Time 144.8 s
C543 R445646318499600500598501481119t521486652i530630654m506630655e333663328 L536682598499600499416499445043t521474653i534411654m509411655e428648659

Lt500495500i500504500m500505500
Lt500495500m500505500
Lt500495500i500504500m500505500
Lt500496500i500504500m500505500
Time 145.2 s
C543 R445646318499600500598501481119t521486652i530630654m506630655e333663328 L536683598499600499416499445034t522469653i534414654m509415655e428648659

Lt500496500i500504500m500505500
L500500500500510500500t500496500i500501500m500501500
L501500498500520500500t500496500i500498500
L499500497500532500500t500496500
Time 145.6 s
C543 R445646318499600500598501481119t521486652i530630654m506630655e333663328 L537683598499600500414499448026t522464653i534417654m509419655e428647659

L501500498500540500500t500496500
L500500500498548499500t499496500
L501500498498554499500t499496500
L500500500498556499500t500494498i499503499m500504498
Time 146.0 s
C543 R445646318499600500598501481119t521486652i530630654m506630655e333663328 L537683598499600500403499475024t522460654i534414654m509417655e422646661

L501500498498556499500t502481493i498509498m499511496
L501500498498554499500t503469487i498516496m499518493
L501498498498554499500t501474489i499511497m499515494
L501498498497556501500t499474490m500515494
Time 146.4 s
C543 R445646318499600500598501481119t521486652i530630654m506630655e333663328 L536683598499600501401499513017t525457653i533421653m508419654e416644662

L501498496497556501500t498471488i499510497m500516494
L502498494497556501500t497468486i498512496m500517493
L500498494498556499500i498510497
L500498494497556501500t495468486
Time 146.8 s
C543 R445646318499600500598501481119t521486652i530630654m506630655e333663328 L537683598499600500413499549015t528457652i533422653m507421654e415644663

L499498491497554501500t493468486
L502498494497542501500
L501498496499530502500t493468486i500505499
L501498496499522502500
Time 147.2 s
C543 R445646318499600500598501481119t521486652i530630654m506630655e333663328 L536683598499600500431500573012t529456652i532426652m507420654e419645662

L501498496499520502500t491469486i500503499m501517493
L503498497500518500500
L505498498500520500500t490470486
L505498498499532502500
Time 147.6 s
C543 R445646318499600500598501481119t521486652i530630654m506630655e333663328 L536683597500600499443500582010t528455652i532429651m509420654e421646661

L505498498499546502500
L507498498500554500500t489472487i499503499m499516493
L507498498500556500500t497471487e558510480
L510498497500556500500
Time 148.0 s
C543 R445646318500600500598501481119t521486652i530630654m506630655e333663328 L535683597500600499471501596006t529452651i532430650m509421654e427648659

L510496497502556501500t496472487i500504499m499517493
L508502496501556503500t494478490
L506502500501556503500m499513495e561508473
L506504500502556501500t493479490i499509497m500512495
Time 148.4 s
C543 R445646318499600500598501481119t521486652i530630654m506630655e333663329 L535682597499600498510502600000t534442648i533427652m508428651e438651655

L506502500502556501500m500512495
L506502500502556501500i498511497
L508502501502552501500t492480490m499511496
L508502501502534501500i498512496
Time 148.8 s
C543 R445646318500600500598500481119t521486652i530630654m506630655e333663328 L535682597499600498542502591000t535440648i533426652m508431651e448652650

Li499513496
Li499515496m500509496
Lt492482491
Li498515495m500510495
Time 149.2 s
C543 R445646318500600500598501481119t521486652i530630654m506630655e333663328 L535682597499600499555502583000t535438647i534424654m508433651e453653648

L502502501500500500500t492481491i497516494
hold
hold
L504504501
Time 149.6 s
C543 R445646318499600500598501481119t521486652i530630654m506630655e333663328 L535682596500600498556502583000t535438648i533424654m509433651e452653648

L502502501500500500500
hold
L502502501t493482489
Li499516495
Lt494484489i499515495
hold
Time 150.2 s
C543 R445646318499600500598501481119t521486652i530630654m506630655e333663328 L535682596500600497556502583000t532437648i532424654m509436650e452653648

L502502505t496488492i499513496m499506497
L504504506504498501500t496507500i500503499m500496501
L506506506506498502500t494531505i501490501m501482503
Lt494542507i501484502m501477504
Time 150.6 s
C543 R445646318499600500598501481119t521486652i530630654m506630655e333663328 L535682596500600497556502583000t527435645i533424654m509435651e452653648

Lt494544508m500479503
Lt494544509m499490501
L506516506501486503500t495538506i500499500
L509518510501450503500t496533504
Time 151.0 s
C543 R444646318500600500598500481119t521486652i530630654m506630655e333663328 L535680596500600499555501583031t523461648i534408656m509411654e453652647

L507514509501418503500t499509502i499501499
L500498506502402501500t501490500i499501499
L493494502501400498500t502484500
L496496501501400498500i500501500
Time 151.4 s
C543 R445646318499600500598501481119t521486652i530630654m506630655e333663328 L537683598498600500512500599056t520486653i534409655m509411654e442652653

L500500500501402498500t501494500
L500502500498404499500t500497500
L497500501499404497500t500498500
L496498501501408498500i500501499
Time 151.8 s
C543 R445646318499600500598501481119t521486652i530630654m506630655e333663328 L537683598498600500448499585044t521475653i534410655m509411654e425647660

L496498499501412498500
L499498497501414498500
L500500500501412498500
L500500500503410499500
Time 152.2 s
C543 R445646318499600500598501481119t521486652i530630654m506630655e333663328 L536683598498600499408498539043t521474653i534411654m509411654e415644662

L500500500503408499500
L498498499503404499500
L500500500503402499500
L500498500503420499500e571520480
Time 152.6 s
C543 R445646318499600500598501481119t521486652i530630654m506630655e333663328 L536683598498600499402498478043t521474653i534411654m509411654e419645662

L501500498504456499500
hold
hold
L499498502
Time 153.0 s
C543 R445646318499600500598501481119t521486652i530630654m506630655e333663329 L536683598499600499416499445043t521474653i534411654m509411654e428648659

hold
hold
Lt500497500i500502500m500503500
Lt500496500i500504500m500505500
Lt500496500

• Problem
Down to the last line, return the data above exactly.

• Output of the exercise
Time 144.8 s
C543 R445646318499600500598501481119t521486652i530630654m506630655e333663328 L536682598499600499416499445043t521474653i534411654m509411655e428648659

Lt500495500i500504500m500505500
Lt500495500m500505500
Lt500495500i500504500m500505500
Lt500496500i500504500m500505500
Time 145.2 s
C543 R445646318499600500598501481119t521486652i530630654m506630655e333663328 L536683598499600499416499445034t522469653i534414654m509415655e428648659

Lt500496500i500504500m500505500
L500500500500510500500t500496500i500501500m500501500
L501500498500520500500t500496500i500498500
L499500497500532500500t500496500
Time 145.6 s
C543 R445646318499600500598501481119t521486652i530630654m506630655e333663328 L537683598499600500414499448026t522464653i534417654m509419655e428647659

L501500498500540500500t500496500
L500500500498548499500t499496500
L501500498498554499500t499496500
L500500500498556499500t500494498i499503499m500504498
Time 146.0 s
C543 R445646318499600500598501481119t521486652i530630654m506630655e333663328 L537683598499600500403499475024t522460654i534414654m509417655e422646661

L501500498498556499500t502481493i498509498m499511496
L501500498498554499500t503469487i498516496m499518493
L501498498498554499500t501474489i499511497m499515494
L501498498497556501500t499474490m500515494
Time 146.4 s
C543 R445646318499600500598501481119t521486652i530630654m506630655e333663328 L536683598499600501401499513017t525457653i533421653m508419654e416644662

L501498496497556501500t498471488i499510497m500516494
L502498494497556501500t497468486i498512496m500517493
L500498494498556499500i498510497
L500498494497556501500t495468486
Time 146.8 s
C543 R445646318499600500598501481119t521486652i530630654m506630655e333663328 L537683598499600500413499549015t528457652i533422653m507421654e415644663

L499498491497554501500t493468486
L502498494497542501500
L501498496499530502500t493468486i500505499
L501498496499522502500
Time 147.2 s
C543 R445646318499600500598501481119t521486652i530630654m506630655e333663328 L536683598499600500431500573012t529456652i532426652m507420654e419645662

L501498496499520502500t491469486i500503499m501517493
L503498497500518500500
L505498498500520500500t490470486
L505498498499532502500
Time 147.6 s
C543 R445646318499600500598501481119t521486652i530630654m506630655e333663328 L536683597500600499443500582010t528455652i532429651m509420654e421646661

L505498498499546502500
L507498498500554500500t489472487i499503499m499516493
L507498498500556500500t497471487e558510480
L510498497500556500500
Time 148.0 s
C543 R445646318500600500598501481119t521486652i530630654m506630655e333663328 L535683597500600499471501596006t529452651i532430650m509421654e427648659

L510496497502556501500t496472487i500504499m499517493
L508502496501556503500t494478490
L506502500501556503500m499513495e561508473
L506504500502556501500t493479490i499509497m500512495
Time 148.4 s
C543 R445646318499600500598501481119t521486652i530630654m506630655e333663329 L535682597499600498510502600000t534442648i533427652m508428651e438651655

L506502500502556501500m500512495
L506502500502556501500i498511497
L508502501502552501500t492480490m499511496
L508502501502534501500i498512496
Time 148.8 s
C543 R445646318500600500598500481119t521486652i530630654m506630655e333663328 L535682597499600498542502591000t535440648i533426652m508431651e448652650

Li499513496
Li499515496m500509496
Lt492482491
Li498515495m500510495
Time 149.2 s
C543 R445646318500600500598501481119t521486652i530630654m506630655e333663328 L535682597499600499555502583000t535438647i534424654m508433651e453653648

L502502501500500500500t492481491i497516494
hold
hold
L504504501
Time 149.6 s
C543 R445646318499600500598501481119t521486652i530630654m506630655e333663328 L535682596500600498556502583000t535438648i533424654m509433651e452653648

L502502501500500500500
hold
L502502501t493482489
Li499516495
Lt494484489i499515495
hold
Time 150.2 s
C543 R445646318499600500598501481119t521486652i530630654m506630655e333663328 L535682596500600497556502583000t532437648i532424654m509436650e452653648

L502502505t496488492i499513496m499506497
L504504506504498501500t496507500i500503499m500496501
L506506506506498502500t494531505i501490501m501482503
Lt494542507i501484502m501477504
Time 150.6 s
C543 R445646318499600500598501481119t521486652i530630654m506630655e333663328 L535682596500600497556502583000t527435645i533424654m509435651e452653648

Lt494544508m500479503
Lt494544509m499490501
L506516506501486503500t495538506i500499500
L509518510501450503500t496533504
Time 151.0 s
C543 R444646318500600500598500481119t521486652i530630654m506630655e333663328 L535680596500600499555501583031t523461648i534408656m509411654e453652647

L507514509501418503500t499509502i499501499
L500498506502402501500t501490500i499501499
L493494502501400498500t502484500
L496496501501400498500i500501500
Time 151.4 s
C543 R445646318499600500598501481119t521486652i530630654m506630655e333663328 L537683598498600500512500599056t520486653i534409655m509411654e442652653

L500500500501402498500t501494500
L500502500498404499500t500497500
L497500501499404497500t500498500
L496498501501408498500i500501499
Time 151.8 s
C543 R445646318499600500598501481119t521486652i530630654m506630655e333663328 L537683598498600500448499585044t521475653i534410655m509411654e425647660

L496498499501412498500
L499498497501414498500
L500500500501412498500
L500500500503410499500
Time 152.2 s
C543 R445646318499600500598501481119t521486652i530630654m506630655e333663328 L536683598498600499408498539043t521474653i534411654m509411654e415644662

L500500500503408499500
L498498499503404499500
L500500500503402499500
L500498500503420499500e571520480
Time 152.6 s
C543 R445646318499600500598501481119t521486652i530630654m506630655e333663328 L536683598498600499402498478043t521474653i534411654m509411654e419645662

L501500498504456499500
hold
hold
L499498502
Time 153.0 s
C543 R445646318499600500598501481119t521486652i530630654m506630655e333663329 L536683598499600499416499445043t521474653i534411654m509411654e428648659

hold
hold
Lt500497500i500502500m500503500
Lt500496500i500504500m500505500
Lt500496500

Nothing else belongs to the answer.